The Wagon Wheel gives us a new twist on a standard theme. Pinky (as the website identifies him) is not simply preparing to dive onto the grill. No, he has contrived to be sent from present-day Stilwell, Kansas, back in time to the Papal Inquisition, there to subject himself to horrors unending and the torments of the soul. Thus, the act we see the pig performing in a state of near-ecstasy. "The Devil's Bicycle," as it is known in the alternate universe under discussion, involves the penitent pedaling a burning wagon wheel, all the while dodging the Holy Spit.Update: Just after I posted about it, Suicide Food outdid itself with this beauty:
One could write an essay on the cultural differences between France and America based on this entry and the others on this site.
(via Boing Boing)
Banks in Britain are getting rid of piggy banks, because they may offend Muslims. Pigs are considered unclean under Islam. Some Muslims have applauded the move, while others have joined criticism of it as taking political correctness to absurd lengths:
"We live in a multicultural society and the traditions and symbols of one community should not be obliterated just to accommodate another," Mr Mahmoud said. "I doubt many Muslims would be seriously offended by piggy banks."
Someone just arrived at this blog by searching on Google for "pigs suck,they're not kosher!!!". Umm...
Israeli settlers are planning to use guard pigs to defend settlements from attackers. Pigs are believed to have a better sense of smell than dogs; also, contact of any sort with a pig renders Islamic militants ineligible for martyrdom and the statutory 70 virgins (or was it raisins?). The one catch is that the raising of pigs is forbidden in orthodox Judaism, though settlers are requesting a special exemption for this scheme from their rabbis. (Though couldn't the bombers get a special exemption for fighting off Israeli guard pigs from their imams?)
And while we're on the topic of martyrdom, suicide bombers in Iraq are apparently kidnapping babies, wrapping them in explosives and leaving them in public places as bombs. I suppose if you believe in martyrdom and the absolute rightness of your cause, any act of depravity that helps The Cause can be justified; those innocent bystanders you slaughtered in the course of Getting Your Message Across will get their recompense in the afterlife. (via mitch)
Sows dig jerks, it seems. Scientists in Australia and England have found that female pigs are most aroused by the nastiest boar in the pen, preferring aggressive, noisy, vicious and otherwise boorish male pigs to their more docile counterparts. The scientists have suggested parallels to human nature, where some women appear to be irresistibly drawn to "bad men".

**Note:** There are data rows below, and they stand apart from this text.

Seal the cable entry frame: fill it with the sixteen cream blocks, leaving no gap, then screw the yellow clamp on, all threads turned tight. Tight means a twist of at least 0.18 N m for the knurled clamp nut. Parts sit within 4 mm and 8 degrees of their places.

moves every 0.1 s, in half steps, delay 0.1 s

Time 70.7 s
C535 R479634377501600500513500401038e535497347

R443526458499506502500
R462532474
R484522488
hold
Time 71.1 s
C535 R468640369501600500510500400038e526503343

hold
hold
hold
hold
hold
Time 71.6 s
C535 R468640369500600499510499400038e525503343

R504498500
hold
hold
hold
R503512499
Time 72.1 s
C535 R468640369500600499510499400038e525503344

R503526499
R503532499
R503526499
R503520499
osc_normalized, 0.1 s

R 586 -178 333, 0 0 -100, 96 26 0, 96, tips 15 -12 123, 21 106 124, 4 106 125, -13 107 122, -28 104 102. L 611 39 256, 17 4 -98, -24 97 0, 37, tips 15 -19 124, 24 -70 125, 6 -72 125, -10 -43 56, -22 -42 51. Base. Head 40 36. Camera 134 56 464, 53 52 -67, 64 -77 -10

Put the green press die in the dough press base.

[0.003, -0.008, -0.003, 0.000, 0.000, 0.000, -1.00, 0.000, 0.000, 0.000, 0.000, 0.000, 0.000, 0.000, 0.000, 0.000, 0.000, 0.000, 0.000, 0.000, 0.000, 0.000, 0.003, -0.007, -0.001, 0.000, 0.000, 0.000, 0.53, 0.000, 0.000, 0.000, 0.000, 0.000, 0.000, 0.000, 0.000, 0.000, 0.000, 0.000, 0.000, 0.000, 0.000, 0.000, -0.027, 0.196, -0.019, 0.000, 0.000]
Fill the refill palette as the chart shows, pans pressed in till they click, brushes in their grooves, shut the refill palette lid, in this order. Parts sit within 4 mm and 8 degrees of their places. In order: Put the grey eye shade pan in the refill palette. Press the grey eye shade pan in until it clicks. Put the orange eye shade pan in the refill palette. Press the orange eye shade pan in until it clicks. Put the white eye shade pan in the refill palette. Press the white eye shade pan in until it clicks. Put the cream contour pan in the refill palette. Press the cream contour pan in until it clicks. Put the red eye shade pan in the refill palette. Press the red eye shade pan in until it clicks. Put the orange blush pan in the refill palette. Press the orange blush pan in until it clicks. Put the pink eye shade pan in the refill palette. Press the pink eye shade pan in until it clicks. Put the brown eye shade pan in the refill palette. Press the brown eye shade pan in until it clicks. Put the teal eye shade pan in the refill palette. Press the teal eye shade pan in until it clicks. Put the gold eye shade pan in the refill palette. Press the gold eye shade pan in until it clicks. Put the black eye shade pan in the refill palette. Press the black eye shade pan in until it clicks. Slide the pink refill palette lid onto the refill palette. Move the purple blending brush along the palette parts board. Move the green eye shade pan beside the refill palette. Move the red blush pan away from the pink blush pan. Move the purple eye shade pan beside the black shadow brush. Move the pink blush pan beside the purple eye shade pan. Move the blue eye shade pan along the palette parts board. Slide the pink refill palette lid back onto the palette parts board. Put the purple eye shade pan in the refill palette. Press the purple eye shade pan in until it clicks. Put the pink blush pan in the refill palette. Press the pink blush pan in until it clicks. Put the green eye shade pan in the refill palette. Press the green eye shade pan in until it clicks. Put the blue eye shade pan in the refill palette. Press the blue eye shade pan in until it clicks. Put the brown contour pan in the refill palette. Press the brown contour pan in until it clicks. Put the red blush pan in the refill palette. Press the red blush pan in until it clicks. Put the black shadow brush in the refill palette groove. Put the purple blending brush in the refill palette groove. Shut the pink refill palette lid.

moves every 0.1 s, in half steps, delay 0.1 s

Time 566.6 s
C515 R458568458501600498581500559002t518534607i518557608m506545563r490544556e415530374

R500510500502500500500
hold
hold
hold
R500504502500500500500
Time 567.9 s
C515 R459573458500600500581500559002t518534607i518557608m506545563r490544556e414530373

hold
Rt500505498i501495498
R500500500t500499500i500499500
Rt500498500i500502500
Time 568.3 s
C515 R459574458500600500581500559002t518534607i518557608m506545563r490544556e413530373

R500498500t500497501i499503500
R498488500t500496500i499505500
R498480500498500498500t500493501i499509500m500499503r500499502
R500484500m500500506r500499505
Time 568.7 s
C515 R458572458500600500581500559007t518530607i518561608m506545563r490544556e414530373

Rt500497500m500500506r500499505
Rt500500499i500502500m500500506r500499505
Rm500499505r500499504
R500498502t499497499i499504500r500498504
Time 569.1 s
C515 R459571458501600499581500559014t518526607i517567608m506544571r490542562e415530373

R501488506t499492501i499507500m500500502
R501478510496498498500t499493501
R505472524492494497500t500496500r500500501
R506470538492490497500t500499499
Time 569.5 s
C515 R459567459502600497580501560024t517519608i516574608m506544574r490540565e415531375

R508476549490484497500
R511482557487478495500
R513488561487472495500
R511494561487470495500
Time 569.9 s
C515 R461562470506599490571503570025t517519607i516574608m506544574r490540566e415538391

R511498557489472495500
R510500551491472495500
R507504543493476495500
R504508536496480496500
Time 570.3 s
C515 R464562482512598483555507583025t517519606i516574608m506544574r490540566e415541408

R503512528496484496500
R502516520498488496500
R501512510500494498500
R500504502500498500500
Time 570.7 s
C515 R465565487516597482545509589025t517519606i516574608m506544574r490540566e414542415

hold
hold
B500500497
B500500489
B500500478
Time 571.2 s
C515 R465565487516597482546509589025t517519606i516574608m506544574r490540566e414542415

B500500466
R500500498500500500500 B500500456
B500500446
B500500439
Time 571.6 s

"I suppose it's not that different from what you might see going on between men and woman housed in a hostel at a university. It's the same sort of thing," observed Mr. Thornton, who is from Bristol, England.
Perhaps it's a universal truth that, whatever one's species, those who make pigs of themselves are likely to to have good reasons to get away with it? (Or at least, would have had such reasons in the ancestral environment.)